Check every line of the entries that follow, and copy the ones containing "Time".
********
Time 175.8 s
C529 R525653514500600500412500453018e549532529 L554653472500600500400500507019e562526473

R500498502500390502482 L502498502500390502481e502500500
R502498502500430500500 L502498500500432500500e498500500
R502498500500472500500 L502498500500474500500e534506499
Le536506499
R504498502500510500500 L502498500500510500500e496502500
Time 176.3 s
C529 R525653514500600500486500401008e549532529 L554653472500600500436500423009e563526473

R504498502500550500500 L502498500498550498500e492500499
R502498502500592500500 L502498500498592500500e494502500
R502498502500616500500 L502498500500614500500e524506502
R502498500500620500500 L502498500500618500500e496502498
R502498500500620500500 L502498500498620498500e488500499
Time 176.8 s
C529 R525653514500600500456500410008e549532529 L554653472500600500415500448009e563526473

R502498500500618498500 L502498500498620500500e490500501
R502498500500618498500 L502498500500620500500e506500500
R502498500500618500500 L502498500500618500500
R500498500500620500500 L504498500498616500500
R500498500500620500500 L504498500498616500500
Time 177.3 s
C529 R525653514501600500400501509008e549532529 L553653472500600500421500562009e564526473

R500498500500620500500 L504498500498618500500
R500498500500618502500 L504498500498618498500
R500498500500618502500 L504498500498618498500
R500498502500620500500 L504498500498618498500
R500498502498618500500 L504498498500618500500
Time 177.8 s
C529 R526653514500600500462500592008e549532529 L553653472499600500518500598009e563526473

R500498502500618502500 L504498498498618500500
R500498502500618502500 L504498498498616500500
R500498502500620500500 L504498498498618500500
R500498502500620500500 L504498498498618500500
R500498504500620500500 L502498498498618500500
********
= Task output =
Time 175.8 s
Time 176.3 s
Time 176.8 s
Time 177.3 s
Time 177.8 s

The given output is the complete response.